Process Mining on the Cheap

If you're a small to medium business, you probably don't have the spare resources to look inside your processes. Sometimes the final outputs can be acceptable but, like a swan gliding along on the surface of a lake, there's a lot of action below the waterline, some of which is unnecessary and causing waste. This tip might help you have x-ray vision at minimum cost.

Dashboards are usually employed to display a range of parameters across a business in order to see a high level view of day to day performance. However, they can also be used to create a simple form of process mining by displaying what is really happening in various stages of an end to end process.

Doing this, rather than just looking at final outputs, can highlight when a particular part of the process may be going out of statistical control and possibly allow a correction to be made before the deviation reaches the final output. Even if you are unable to make a real-time correction, you'll see that there was a problem and exactly where to make further analysis in order to avoid a repetition.

The technique involves the collection of data, either from systems or by sampling, and some statistical analysis in the form of control charts. The latter are essential to prevent overcompensation or tinkering, which can make matters worse. They use upper and lower control limits (shown in the example below as dotted red lines) to evaluate statistical stability against a number of rules. Specification limits can also be added, where available. Data can then be added over time to keep a rolling view of process performance.

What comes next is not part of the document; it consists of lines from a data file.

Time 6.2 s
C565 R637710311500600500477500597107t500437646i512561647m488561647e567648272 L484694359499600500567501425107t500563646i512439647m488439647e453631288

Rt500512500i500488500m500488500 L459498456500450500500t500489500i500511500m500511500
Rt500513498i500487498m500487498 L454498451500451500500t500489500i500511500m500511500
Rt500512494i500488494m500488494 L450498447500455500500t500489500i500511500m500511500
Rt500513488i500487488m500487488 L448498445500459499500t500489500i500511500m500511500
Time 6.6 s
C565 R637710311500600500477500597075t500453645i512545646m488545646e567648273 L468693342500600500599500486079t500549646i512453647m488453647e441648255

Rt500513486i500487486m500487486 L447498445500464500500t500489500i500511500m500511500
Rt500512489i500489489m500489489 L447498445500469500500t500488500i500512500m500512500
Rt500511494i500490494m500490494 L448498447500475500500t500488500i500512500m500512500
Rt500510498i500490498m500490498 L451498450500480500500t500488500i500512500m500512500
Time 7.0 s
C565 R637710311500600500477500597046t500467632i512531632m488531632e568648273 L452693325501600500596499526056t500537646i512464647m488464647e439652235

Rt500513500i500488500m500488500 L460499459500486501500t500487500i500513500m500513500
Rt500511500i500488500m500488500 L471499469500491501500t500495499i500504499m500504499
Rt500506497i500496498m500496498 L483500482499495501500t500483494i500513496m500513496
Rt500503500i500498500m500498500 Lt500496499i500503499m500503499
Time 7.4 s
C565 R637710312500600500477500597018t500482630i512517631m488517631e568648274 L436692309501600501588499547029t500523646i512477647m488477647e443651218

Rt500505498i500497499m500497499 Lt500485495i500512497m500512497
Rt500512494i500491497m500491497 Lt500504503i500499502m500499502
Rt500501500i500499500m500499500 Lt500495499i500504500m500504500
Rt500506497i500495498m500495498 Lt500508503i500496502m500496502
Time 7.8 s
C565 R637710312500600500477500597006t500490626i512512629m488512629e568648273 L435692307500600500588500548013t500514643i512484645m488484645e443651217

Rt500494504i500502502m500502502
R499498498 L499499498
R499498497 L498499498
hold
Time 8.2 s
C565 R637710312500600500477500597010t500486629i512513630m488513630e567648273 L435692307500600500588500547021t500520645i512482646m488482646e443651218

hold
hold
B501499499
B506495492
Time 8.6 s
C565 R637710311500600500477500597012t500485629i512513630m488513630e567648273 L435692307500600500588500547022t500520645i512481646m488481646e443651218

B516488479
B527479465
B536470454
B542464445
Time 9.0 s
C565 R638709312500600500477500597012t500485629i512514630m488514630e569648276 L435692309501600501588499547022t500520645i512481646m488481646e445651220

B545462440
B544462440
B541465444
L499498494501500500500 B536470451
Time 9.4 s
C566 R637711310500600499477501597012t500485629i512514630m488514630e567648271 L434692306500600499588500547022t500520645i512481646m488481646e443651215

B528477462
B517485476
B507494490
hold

The general method would be to:

  1. Select an end to end process.

  2. Map it out at a high level.

  3. Select a key end to end metric, for example the process time.

  4. Collect input/output data for that metric, at each step of the process.

  5. Set up a dashboard of control charts, one chart for each process step.

  6. Observe the charts over time, looking for instability at each step of the process.

  7. Provide corrective action at the points of instability, but take care not to 'tinker'.

A simple example is shown below, where there was a problem in step 2 which was noticed by the operator in step 3 and mitigated before it was passed on to step 4 and the final customer. For example, it might be an indication of an exception not being effectively managed or a supply chain delay. Someone just looking at the output of step 4 would not have seen any instability and so would not have been aware that there was a problem with the end to end process. But having a view at every step will immediately indicate where the problem first occurred.

 

You'll need some Statistical Process Control (SPC) software but there's no need to get a high end stats package. There are some very good applications that work within MS Excel. They'll do the job, be easier to use and won't cost a fortune.  

The example shown was created using QI Macros, which I’ve found to be very user friendly, but there are a number of similar applications on the market. This type of add-on will normally guide you through the use of control charts and indicate when special causes are present, so you don't have to be an expert to use them effectively.  

Discovering what is going on 'under the waterline' with your processes can lead to a more efficient operation and less waste, so it's well worth the trouble to have a look.